UPDATE: Demonstrators glue themselves to RBC bank in Nanaimo demanding divestment from Coastal GasLink

UPDATE: Demonstrators glue themselves to RBC bank in Nanaimo demanding divestment from Coastal GasLink
CHEK

An RBC bank branch in Nanaimo has seen demonstrators descend upon it in protest in order to demand divestment from the Coastal GasLink pipeline on Wet’suwet’en territory.

According to Extinction Rebellion Nanaimo, land defenders arrived at RBC — located at Brook’s Landing Mall, 2000 Island Hwy — at approximately 9:45 a.m. on Thursday morning.

In protest, several people chained and glued themselves to the bank’s entrance doors.

Nanaimo RCMP arrived on scene shortly after the demonstrators and started to arrest members shortly after 10 a.m.

Extinction Rebellion demonstrators say the purpose of the protest is to showcase displeasure towards the bank and its CEO, David Mackay for authorizing bank investments receiving lucrative bonuses, and enabling the constitutionally-illegal occupation of the unceded, unsurrendered Wet’suwet’en lands by the Coastal GasLink pipeline corporation.
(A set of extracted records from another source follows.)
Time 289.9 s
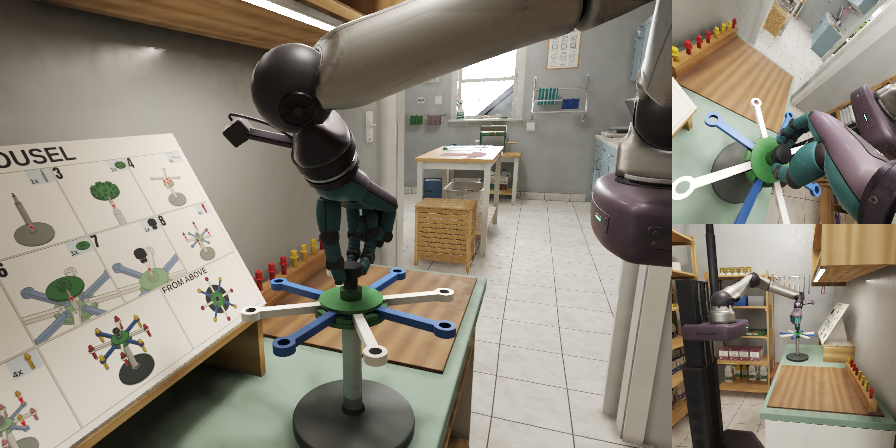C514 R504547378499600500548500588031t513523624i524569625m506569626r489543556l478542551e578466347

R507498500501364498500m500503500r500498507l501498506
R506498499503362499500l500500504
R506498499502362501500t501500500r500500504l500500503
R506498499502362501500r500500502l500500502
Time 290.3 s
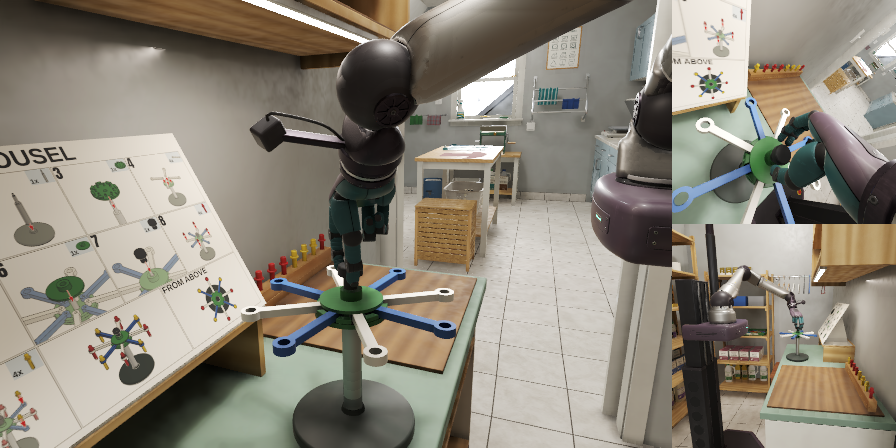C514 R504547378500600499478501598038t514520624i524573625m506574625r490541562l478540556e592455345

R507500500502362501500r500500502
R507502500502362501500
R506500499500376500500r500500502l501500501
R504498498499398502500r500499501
“Today, we stand shoulder-to-shoulder with the bank aggrieved Wet’suwet’en Hereditary Chiefs. Today, we reclaim space in our city where many Indigenous women have suffered violence or disappeared. Today, we stand with those in disaster areas burying their dead this month, lethally harmed by fossil fuel greed. Today, we risk arrest as we name and shame the ‘faceless’ RBC CEO responsible for the destructive terracide occurring on Wet’suwet’en sovereign territories. Today, we fiercely but peacefully challenge the continued power and persistence of the Canadian colonial paradigm that rejects Wet’suwet’en self-determination and privileges corporate rights,” said Extinction Rebellion spokesperson Vic Brice.

Brice notes that land defenders are entering banks on April 7 to “assert a higher moral social order” amid a perceived threat from RBC head office.
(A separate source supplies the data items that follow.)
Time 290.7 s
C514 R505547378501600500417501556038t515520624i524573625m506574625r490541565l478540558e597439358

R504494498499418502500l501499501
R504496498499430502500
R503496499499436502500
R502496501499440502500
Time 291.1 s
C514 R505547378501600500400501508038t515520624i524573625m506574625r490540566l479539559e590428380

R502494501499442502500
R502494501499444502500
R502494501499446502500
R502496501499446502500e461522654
“This CEO, and his shareholders are not demonstrating any immediacy or imminence to the cascading apocalyptic threats of climate, biodiversity, human population, and indigenous justice collective collapse. We demand judicial reform which will find such behaviour guilty beyond a reasonable doubt for climate crimes against humanity, and environmental racism. We call for an immediate moral revival demanding a fundamental ‘system shift’ in the way we think about bank-induced poverty, racism, ecological devastation, and the growing ecocide and war economy,” concluded Brice.
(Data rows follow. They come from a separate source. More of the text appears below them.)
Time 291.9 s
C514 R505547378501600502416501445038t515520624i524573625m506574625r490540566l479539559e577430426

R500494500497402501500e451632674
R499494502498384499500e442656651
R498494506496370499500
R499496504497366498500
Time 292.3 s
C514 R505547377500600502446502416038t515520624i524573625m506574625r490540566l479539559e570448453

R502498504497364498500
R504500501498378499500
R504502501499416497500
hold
Protests are expected in other parts of the country on Thursday as well, as April 7 marks RBC’s national AGM for shareholders.

In some instances, demonstrators are suggesting they will be taking “gluing actions” and sticking themselves to RBC branches in protest of fossil fuel investment.

Protests are planned in other major hubs such as Edmonton, Montreal and Toronto as well.